Running SoloManager as a Unix/Linux Daemon

The daemon_linux folder in the SoloManager main folder contains the tools necessary to run SoloManager as a Linux daemon. This will automatically start the application without a user logging in. Follow these instructions to install SoloManager as a Linux Daemon:

  1. Copy the application files onto the computer on which the application is to be run.
  2. Configure solomanager.ini as needed for the intended behavior.
  3. Copy solomanager.ini into the daemon_linux folder. This copy of solomanager.ini will be used by the daemon.
  4. Run the Install_Daemon script to install the daemon (this batch file must be run by a user with root privileges).
./Install_Service

NOTE: In order to execute this script and have the daemon operate correctly, you may have to manually set the "execute" bit on all files in the top-level daemon_linux folder to "on" using the chmod command inside the daemon_linux folder:

chmod 755 *

Errors and status messages will be reported to the log files stored in the daemon_linux/logs folder. To move logs to a different location, edit the daemon_linux/conf/wrapper.conf file. You can also modify the logging behavior in this file (maximum length, number of log backups, etc.)

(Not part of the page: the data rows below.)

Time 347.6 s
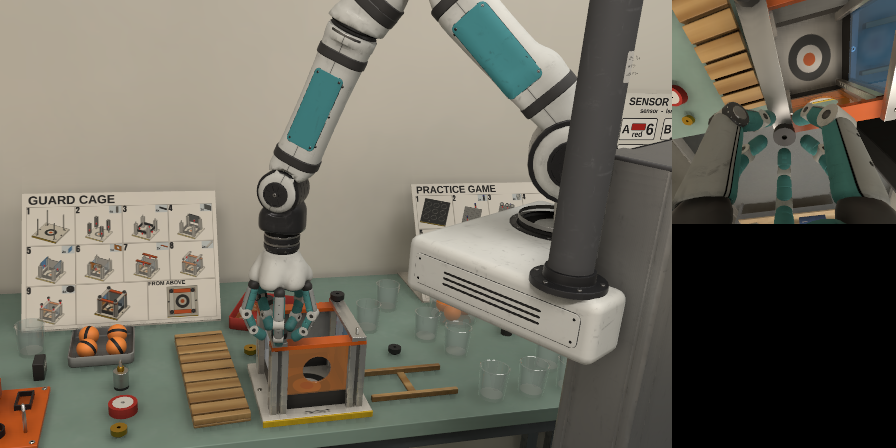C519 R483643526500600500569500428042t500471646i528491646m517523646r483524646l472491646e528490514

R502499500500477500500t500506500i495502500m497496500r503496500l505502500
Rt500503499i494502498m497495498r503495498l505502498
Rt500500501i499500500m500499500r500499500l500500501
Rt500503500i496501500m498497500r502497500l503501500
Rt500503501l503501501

To uninstall the daemon, run the Uninstall_Daemon script (as root.)

./Uninstall_Daemon

If you have problems, try running the test script:

./Test_Daemon

to see if the server will start when run manually.

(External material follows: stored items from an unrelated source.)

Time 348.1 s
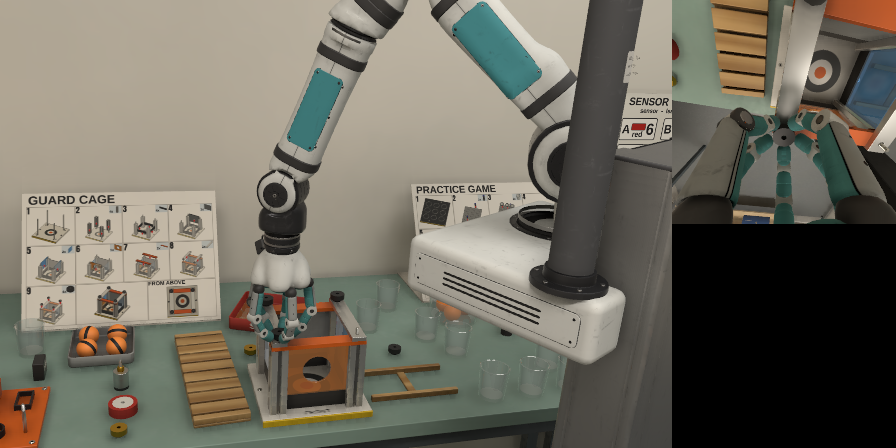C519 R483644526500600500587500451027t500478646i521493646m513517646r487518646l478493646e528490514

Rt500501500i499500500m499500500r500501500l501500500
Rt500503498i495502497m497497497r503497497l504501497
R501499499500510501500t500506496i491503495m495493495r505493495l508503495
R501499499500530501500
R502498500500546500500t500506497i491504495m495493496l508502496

Additional SoloManager Troubleshooting Steps

In case of problems it is helpful to start SoloManager manually, to verify that it can start Solo_Predictor. Check that:

  • 1. your Solo_Predictor's solomonitor\SoloManager.ini is identifying the location of:
    • A) your Solo_Predictor executable. See the steps and example SoloManager.ini file above. In particular, check that "startExecutableCommandPre" and "executableName" identify your Solo_Predictor executable.
    • B) the SoloManager log file, SoloManagerLog.txt, will be created in the folder identified in the SoloManager.ini at the line "outdir". This is very useful for identifying the cause of any problems. Make sure the identified folder exists.
    • C) "serverIP" and "serverPort" are correct for your Solo_Predictor (check its default.xml file).
    • D) Be sure to leave "nResponseReboot" = -1 to prevent SoloManager rebooting your computer, until you are ready to give it that ability.
  • 2. Check that java is identified in your service/conf/service.conf file​, as described in the third bullet-point under "Troubleshooting_Windows_Service_Problems​" above.
  • 3. Now try starting SoloManager manually by double-clicking on the SoloManager.jar file. This should start Solo_Predictor for you and keep it running. So you should see the Solo_Predictor start-up splash screen appear and Solo_Predictor run. If it does not start successfully then examine the contents of the "SoloManagerLog.txt" file in the folder you specified for "outdir".